Sessions Court (Abkari), Kottarakkara, challenges the conviction entered and the
sentence passed against the appellant for offences punishable under sec.55(a)
of the Abkari Act, read with secs.8(1) and 8(2) of the said Act.
2. The case of the prosecution is that on 8.12.1998 at about 6.30 p.m.
on a pathway near Karottu paddy fields within the limits of the Anchal Excise
Range, the accused was found carrying a 10 litre jerry can containing 5 litres of
illicit arrack and the accused has thereby committed offences punishable under
sec.55(a) read with sec.8(1) and (2) of the Abkari Act.
3. On the accused pleading not guilty to the charge framed against him
by the court below for the aforementioned offences, the prosecution was
permitted to adduce evidence in support of its case. The prosecution altogether
examined four witnesses as PWs.1 to 4 and got marked six documents as
Exts.P1 to P6 and one material object as M.O.1.
4. After the close of the prosecution evidence, the accused was
questioned under sec.313(1)(b) Cr.P.C. with regard to the incriminating
circumstances appearing against him in the evidence for the prosecution. He
denied those circumstances and maintained his innocence.

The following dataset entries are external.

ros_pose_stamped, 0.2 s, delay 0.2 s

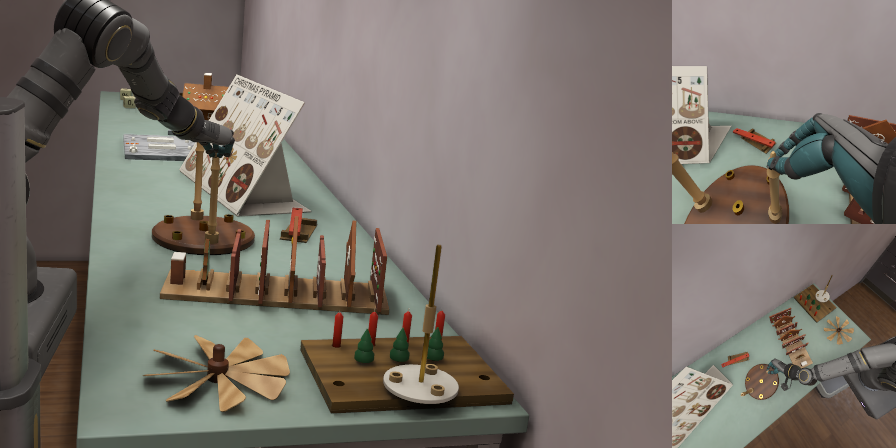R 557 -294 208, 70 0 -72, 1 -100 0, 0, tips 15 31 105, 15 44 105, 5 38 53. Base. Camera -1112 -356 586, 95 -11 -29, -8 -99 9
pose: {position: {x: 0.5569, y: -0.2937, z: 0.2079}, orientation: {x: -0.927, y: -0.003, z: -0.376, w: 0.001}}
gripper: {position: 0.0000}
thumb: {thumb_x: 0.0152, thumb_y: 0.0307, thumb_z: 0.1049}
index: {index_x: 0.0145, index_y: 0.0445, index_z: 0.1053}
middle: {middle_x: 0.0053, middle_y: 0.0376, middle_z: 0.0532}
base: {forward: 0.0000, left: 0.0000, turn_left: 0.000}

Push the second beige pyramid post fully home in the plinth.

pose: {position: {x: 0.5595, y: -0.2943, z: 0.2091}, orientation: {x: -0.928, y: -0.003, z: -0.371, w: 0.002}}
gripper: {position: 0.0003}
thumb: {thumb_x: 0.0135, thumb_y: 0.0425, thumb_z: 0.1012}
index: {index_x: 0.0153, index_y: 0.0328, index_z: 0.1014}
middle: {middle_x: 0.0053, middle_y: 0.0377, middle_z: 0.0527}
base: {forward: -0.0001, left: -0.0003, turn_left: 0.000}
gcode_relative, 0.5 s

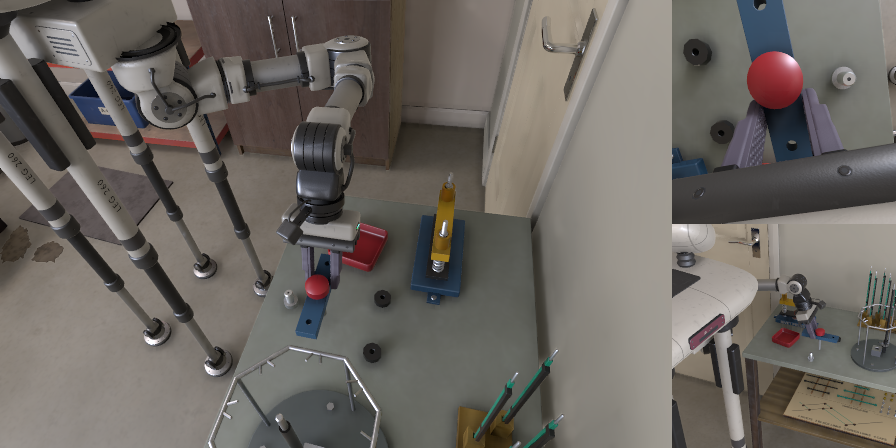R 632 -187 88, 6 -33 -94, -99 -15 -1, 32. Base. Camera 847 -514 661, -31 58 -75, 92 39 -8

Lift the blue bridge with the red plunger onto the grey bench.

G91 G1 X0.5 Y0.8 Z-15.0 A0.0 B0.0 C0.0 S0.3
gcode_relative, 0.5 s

5. Since the court below did not consider it a fit case for recording an
order of acquittal under sec.232 Cr.P.C., the accused was called upon to enter
on his defence and to adduce any evidence which he might have in support
thereof. The accused did not adduce any defence evidence.
6. The learned Addl. Sessions Judge, after trial, as per judgment dt.
8.11.2006 found the appellant guilty of the offences and sentenced him to
undergo rigorous imprisonment for two years and to pay a fine of Rs.1 lakh and,
on default to pay the fine, to suffer rigorous imprisonment for three months more.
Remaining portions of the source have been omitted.